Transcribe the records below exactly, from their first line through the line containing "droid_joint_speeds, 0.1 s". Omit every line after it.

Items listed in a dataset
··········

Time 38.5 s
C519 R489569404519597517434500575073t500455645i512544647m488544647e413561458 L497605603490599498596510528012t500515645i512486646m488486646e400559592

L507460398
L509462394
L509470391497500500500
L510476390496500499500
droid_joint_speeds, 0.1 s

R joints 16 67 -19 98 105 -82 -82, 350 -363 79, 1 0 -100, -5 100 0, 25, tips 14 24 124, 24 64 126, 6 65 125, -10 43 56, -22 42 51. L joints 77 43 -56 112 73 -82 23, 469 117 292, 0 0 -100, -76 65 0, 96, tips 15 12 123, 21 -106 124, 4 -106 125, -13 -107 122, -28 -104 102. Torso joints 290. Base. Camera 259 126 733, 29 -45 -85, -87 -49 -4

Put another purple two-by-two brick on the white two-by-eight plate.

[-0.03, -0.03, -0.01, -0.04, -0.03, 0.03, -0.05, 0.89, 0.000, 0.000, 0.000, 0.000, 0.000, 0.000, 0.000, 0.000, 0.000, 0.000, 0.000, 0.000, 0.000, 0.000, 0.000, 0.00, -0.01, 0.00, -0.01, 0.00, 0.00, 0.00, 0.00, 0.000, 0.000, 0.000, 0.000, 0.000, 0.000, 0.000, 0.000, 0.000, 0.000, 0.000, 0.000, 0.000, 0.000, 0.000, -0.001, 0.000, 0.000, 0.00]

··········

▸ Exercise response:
Time 38.5 s
C519 R489569404519597517434500575073t500455645i512544647m488544647e413561458 L497605603490599498596510528012t500515645i512486646m488486646e400559592

L507460398
L509462394
L509470391497500500500
L510476390496500499500
droid_joint_speeds, 0.1 s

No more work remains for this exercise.